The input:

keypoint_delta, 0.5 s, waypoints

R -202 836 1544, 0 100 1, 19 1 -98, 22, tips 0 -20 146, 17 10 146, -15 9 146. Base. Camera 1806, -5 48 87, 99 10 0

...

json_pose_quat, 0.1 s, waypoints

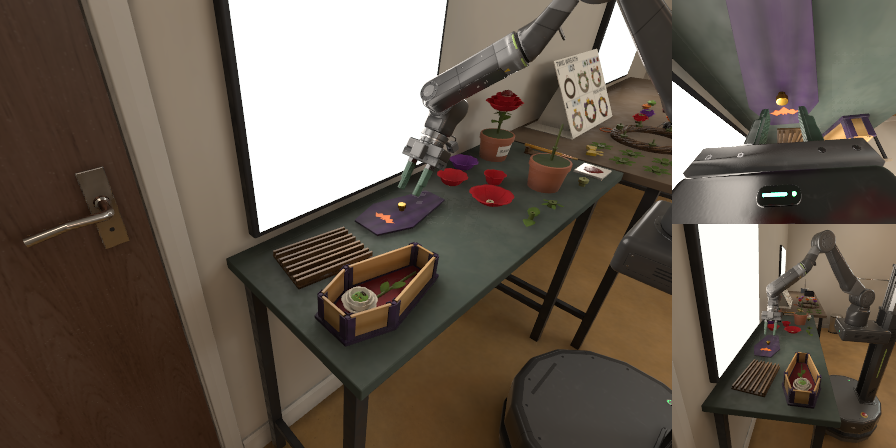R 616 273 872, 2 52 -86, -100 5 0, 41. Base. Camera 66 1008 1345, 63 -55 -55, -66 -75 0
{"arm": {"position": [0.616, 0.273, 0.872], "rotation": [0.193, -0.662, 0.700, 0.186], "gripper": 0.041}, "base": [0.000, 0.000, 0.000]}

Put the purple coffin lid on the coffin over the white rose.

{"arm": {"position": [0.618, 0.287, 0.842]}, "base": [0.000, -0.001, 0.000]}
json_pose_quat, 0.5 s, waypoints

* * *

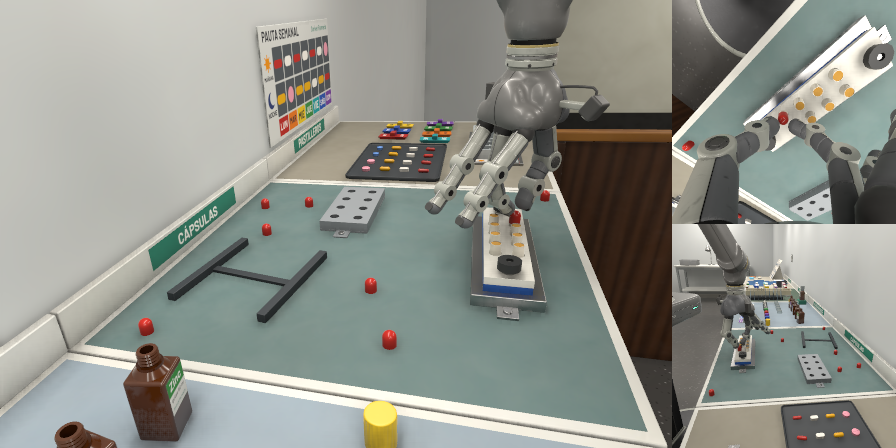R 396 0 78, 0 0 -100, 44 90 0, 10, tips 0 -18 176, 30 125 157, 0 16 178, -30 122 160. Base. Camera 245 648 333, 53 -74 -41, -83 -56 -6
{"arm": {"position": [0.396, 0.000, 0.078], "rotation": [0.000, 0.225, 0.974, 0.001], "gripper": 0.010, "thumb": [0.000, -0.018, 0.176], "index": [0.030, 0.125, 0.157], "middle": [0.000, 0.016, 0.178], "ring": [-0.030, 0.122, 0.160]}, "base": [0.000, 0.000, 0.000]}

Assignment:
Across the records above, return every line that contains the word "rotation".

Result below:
{"arm": {"position": [0.616, 0.273, 0.872], "rotation": [0.193, -0.662, 0.700, 0.186], "gripper": 0.041}, "base": [0.000, 0.000, 0.000]}
{"arm": {"position": [0.396, 0.000, 0.078], "rotation": [0.000, 0.225, 0.974, 0.001], "gripper": 0.010, "thumb": [0.000, -0.018, 0.176], "index": [0.030, 0.125, 0.157], "middle": [0.000, 0.016, 0.178], "ring": [-0.030, 0.122, 0.160]}, "base": [0.000, 0.000, 0.000]}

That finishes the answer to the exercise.